WhatsApp has recently announced that all its chats are protected by end-to-end encryption, meaning that only the sender and receiver will be able to read the messages in a conversation. Telegram offers end-to-end encryption too in secret chats. But hackers can read WhatsApp and Telegram conversations with relative ease if they wanted to, and that’s all without breaking encryption.
The following videos, published on Forbes, shows how easy it is to hijack WhatsApp and Telegram accounts. Because these chat services use your phone number, hackers can take advantage of known flaws in wireless communication standards to snoop on your chats.
Specifically, SS7 vulnerabilities are used to trick a telecom operator that the hacker’s phone has the same number as the target. Since WhatsApp is tied to a phone number, all the hacker has to do to get access to someone’s account is to clone the target’s device using these vulnerabilities.
After obtaining the verification code from WhatsApp, they’ll be able to access WhatsApp messages sent to the target, and even retrieve a history of messages in case they’re backed up to the cloud. At least the target will get a prompt telling them that their WhatsApp account is used on a different device. Meanwhile, Telegram secret chats (which are end-to-end encrypted) can’t be accessed using this method. You can see the hacks in the following videos.

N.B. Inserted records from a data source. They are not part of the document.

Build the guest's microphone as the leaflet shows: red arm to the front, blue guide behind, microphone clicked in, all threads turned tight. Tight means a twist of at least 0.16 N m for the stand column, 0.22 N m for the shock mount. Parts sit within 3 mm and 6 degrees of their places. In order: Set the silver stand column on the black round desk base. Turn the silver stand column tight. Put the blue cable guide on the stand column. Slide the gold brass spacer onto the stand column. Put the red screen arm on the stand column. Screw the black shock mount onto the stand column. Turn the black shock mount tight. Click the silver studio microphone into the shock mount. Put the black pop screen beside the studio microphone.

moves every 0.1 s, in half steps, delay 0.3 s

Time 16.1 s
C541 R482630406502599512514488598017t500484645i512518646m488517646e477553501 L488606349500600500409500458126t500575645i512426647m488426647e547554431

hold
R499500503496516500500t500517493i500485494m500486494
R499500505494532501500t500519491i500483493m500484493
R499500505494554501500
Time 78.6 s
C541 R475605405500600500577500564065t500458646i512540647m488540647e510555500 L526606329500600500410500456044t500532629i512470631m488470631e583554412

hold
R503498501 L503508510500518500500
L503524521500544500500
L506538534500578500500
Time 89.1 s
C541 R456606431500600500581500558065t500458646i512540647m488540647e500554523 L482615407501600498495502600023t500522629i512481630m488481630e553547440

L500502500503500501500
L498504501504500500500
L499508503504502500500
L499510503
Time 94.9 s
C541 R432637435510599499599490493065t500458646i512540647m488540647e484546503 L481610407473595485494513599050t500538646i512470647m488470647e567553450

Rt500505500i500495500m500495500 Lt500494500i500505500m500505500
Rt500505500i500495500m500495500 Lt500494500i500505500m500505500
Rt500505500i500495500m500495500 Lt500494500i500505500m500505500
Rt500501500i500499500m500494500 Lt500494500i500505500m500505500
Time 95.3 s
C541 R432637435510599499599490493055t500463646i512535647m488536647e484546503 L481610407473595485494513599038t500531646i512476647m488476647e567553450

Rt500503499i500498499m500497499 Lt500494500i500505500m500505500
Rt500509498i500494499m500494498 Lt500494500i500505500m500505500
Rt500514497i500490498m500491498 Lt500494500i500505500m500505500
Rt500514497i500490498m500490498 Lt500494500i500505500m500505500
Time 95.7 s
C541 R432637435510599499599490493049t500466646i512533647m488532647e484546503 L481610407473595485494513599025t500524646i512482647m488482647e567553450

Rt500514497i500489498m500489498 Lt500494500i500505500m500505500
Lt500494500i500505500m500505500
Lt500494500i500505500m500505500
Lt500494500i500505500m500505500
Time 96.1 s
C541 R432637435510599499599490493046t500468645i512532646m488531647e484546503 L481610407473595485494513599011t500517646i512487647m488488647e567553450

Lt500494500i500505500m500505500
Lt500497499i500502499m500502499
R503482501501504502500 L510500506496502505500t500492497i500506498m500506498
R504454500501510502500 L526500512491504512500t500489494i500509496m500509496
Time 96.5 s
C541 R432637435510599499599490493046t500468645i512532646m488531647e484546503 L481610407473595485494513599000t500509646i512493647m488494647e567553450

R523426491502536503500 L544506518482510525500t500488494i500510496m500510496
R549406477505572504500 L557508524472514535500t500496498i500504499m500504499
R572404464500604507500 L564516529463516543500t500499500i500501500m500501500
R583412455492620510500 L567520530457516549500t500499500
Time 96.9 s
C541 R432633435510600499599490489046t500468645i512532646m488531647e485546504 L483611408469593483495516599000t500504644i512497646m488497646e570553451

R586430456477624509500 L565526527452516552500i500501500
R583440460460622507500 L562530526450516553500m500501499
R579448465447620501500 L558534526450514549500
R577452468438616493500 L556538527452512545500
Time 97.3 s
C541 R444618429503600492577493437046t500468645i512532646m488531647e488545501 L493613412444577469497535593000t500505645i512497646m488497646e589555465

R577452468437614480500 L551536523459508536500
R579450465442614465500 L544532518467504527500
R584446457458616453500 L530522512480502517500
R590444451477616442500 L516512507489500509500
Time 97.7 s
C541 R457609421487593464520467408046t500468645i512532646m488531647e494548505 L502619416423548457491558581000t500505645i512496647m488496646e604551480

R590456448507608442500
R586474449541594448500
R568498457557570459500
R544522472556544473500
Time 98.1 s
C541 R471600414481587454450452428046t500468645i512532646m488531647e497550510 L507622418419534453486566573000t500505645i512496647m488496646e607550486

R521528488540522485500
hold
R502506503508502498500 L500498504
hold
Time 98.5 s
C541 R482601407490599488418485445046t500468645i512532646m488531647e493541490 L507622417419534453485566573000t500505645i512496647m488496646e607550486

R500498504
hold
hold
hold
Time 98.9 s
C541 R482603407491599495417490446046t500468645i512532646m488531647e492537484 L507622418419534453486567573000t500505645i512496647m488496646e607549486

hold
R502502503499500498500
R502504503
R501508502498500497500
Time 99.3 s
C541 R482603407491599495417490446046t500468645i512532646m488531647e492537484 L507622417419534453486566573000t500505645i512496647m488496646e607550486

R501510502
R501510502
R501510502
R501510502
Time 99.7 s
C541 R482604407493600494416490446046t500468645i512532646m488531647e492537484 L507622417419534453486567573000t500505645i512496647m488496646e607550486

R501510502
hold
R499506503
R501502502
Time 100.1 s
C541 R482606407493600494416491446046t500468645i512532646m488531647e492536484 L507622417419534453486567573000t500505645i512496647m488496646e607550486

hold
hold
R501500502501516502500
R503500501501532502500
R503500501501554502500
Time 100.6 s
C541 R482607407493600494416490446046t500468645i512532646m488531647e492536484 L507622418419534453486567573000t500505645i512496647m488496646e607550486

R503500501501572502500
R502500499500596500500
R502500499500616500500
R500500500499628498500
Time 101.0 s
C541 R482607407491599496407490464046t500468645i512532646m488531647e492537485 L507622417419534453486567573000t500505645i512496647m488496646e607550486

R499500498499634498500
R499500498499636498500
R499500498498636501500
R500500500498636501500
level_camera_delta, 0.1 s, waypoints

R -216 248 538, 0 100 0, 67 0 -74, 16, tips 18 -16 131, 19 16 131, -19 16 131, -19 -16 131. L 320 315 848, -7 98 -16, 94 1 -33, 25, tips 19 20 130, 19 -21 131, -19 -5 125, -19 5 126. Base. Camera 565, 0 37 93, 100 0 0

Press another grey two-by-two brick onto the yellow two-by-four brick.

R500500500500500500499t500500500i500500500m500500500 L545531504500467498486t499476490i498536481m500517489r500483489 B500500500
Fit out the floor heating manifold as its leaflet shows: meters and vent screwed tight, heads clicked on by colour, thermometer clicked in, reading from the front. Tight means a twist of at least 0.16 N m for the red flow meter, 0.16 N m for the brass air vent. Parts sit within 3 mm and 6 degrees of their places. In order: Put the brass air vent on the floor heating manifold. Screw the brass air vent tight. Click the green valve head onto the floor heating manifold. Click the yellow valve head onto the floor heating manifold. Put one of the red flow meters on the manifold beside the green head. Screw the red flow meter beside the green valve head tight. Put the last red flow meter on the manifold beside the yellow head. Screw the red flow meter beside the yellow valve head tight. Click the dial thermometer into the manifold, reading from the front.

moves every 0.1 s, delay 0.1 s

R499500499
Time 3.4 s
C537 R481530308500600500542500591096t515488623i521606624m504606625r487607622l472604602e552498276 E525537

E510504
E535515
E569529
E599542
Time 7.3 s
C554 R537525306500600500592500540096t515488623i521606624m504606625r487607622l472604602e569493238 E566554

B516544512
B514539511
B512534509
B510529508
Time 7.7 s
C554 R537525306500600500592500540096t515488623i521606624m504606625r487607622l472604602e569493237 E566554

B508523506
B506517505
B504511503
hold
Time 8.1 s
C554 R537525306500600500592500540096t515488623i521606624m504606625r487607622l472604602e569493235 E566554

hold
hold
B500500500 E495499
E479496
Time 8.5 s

Why isn’t anyone fixing SS7 issues? As The Next Web explains, SS7 is a global network of telecom companies, so it’s pretty difficult to manage. SS7, short for Signaling System No. 7, is the network that connects one mobile phone network to another. Essentially, this is part of the backbone of wireless networks. Once a hacker obtains access to it, he or she can do a lot more than snoop on chats. They can listen in to phone call conversations, forward calls, and access SMS messages.
In other words, these kind of vulnerabilities are exactly the kind of backdoors that intelligence agencies want from telecom and internet companies. As long as smartphone messaging and chat apps are tied to a device’s phone number, and as long these known SS7 vulnerabilities aren’t fixed, third-parties will be able to spy on virtually anyone.